On a happier note for the White House, President Obama wins the Nobel Peace Prize, narrowly edging out Beyoncé.

In the Middle East, hopes for peace soar when Iran announces that it will allow U.N. inspectors to visit its nuclear-enrichment facility. Hopes plunge soon after when the inspectors report that they were taken to what appears to be a hastily abandoned kebab stand with a hand-painted sign that says ``NUCLEAR ENRICHMENT,'' as well as what the inspectors describe as ``numerous health-code violations.''

In Afghanistan, U.N. investigators raise questions about the recent national election, noting that a third of the votes cast for President Hamid Karzai came from Palm Beach County.

On the celebrity front, a remorseful David Letterman confesses to his stunned audience that he has been hiking the Appalachian Trail with female staff members.

But the big story in October, the story that grips the nation the way a dog grips a rancid squirrel, is the mesmerizing drama of a silver balloon racing through the blue skies above central Colorado, desperately pursued by police, aviation and rescue personnel who have been led to believe that the balloon contains O.J. Simpson.

No, that would have been great, but the authorities in fact have been led to believe that the balloon contains 6-year-old Falcon Heene, the son of exactly the kind of parents you would expect to name a child ``Falcon.'' It quickly becomes clear that the boy is not in the balloon, and the whole thing is a hoax perpetrated by attention-seeking reality-show-wannabe idiots. In other words, nothing really happened, so naturally the media go into a weeklong Category 5 frenzy so intensive that Larry King is forced to temporarily interrupt his ongoing postmortem coverage of the Michael Jackson funeral.

Speaking of attention-seeking reality-show-wannabe idiots,in . . .

NOVEMBER

. . . a Washington couple, Tareq and Michaele Salahi, penetrate heavy security and enter the White House, a feat that Joe Biden has yet to manage.
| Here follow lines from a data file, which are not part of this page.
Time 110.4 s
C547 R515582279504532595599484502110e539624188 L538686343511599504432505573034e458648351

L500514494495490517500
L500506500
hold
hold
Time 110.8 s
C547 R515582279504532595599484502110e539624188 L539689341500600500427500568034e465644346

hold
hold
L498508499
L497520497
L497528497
As details of the incident emerge, an embarrassed Secret Service is forced to admit that not only did the couple crash a state dinner, but they also met and shook hands with the president, and they ``may have served briefly in the cabinet.''

In other White House news, the president, in a much-debated post-Thanksgiving decision, announces that he is sending U.S. troops into the electronics departments of 1,400 Best Buy stores to prevent Black Friday shoppers from killing each other over flat-screen TVs. Hours later the president withdraws the troops, calling the situation ``hopeless.'' Press Secretary Gibbs notes that the president inherited Black Friday from the Bush administration.
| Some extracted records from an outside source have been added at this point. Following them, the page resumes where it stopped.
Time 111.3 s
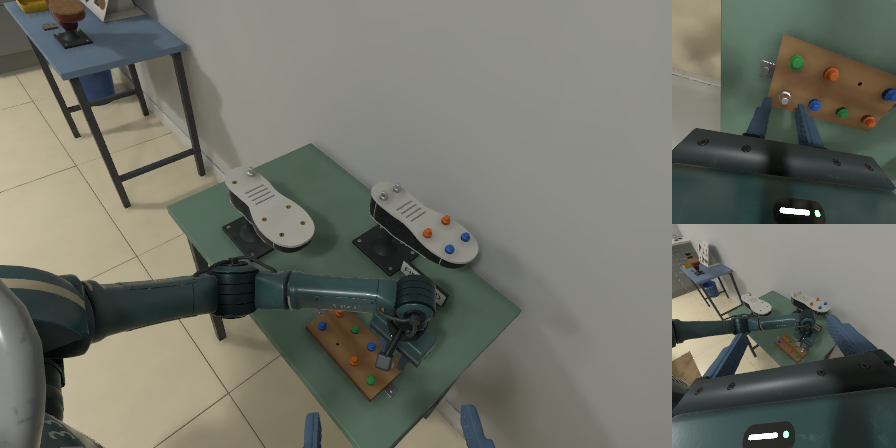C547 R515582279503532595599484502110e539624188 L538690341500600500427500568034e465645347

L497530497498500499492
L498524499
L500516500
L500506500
Attorney General Eric Holder announces that, to maintain the principle of due legal process, alleged Sept. 11 mastermind Khalid Sheikh Mohammed will be tried in federal court in New York City, but as a precaution, ``he will be executed first.''

In sports, the New York Yankees, after an eight-year drought, purchase the World Series. But the month's big sports story involves Tiger Woods, who, plagued by tabloid reports that he has been hiking the Appalachian trail with a nightclub hostess, is injured in a bizarre late-night incident near his Florida home when his SUV is attacked by golf-club-wielding Somali pirates.

In science news:

• The Large Hadron Collider is restarted after a 14-month delay caused by squirrels stealing the particles.

• Elated NASA scientists announce that they have discovered ice on the moon, although their excitement fades when they calculate that getting it back to Earth will cost $185 million per cube.
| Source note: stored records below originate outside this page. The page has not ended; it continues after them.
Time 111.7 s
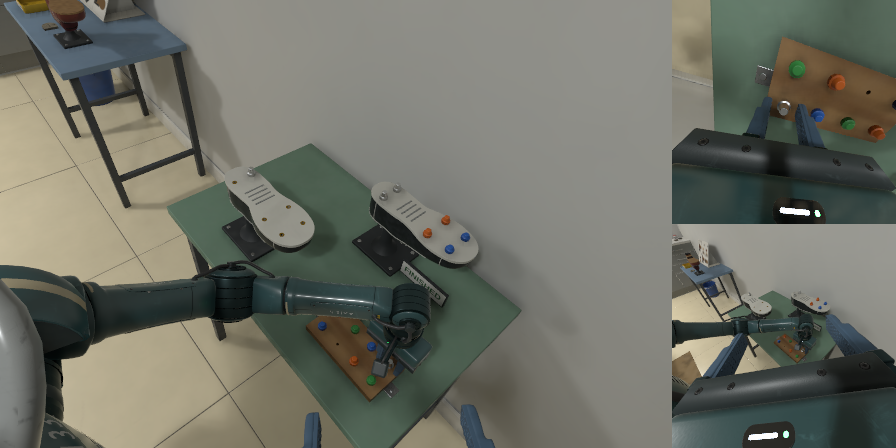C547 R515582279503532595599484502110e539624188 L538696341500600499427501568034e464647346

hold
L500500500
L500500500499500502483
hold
• Researchers from MIT and Harvard announce that they have sequenced the genome of a horse. They are arrested when police discover that ``sequencing the genome'' is the scientific slang equivalent of ``hiking the Appalachian trail.''

In a troubling economic development, the U.S. dollar, for the first time in history, falls below the lentil.

Speaking of troubling, in . . .

DECEMBER

. . . President Obama, after weeks of pondering what to do about the pesky war situation he inherited, announces a decision -- widely viewed as a compromise -- in which he will send 30,000 additional troops to Afghanistan, but will name their mission ``Operation Gentle Butterfly.''

On the economic front, the nation's unemployment rate remains stubbornly high as it becomes clear that the $787 billion stimulus package has created a total of only eight jobs, all in the field of highway-construction flagperson. Looking for solutions, the president hosts a White House ``jobs summit'' attended by political, business and labor leaders, as well as 23 Portuguese tourists who got lost while trying to visit the Washington Monument and somehow penetrated White House security. Meanwhile, in what is believed to be the largest Craigslist transaction ever, California sells San Diego to Mexico.

On the environmental front, Copenhagen hosts a massive international conference aimed at halting manmade global warming, attended by thousands of delegates who flew to Denmark on magical carbon-free unicorns.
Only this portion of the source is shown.